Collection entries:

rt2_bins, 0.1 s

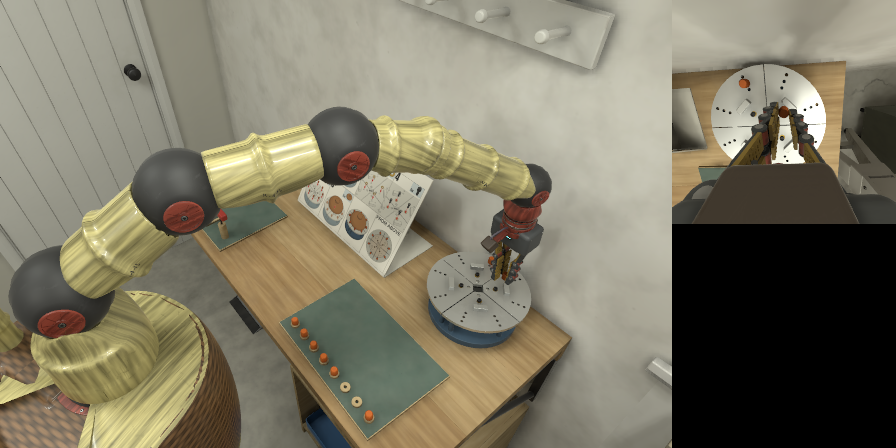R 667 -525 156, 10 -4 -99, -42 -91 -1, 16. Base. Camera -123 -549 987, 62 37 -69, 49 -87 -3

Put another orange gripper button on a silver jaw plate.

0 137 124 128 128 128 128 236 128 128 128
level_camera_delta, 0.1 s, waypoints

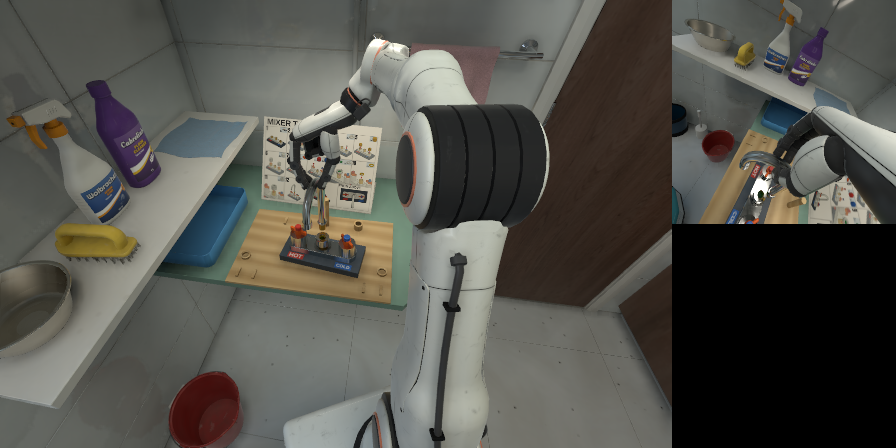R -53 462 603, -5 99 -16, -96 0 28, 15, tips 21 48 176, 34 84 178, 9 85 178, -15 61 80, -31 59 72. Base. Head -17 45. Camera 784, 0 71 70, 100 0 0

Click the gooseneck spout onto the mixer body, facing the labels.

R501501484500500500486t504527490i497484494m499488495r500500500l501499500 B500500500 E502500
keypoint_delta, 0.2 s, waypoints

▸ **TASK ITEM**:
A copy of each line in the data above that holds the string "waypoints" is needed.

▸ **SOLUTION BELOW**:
level_camera_delta, 0.1 s, waypoints
keypoint_delta, 0.2 s, waypoints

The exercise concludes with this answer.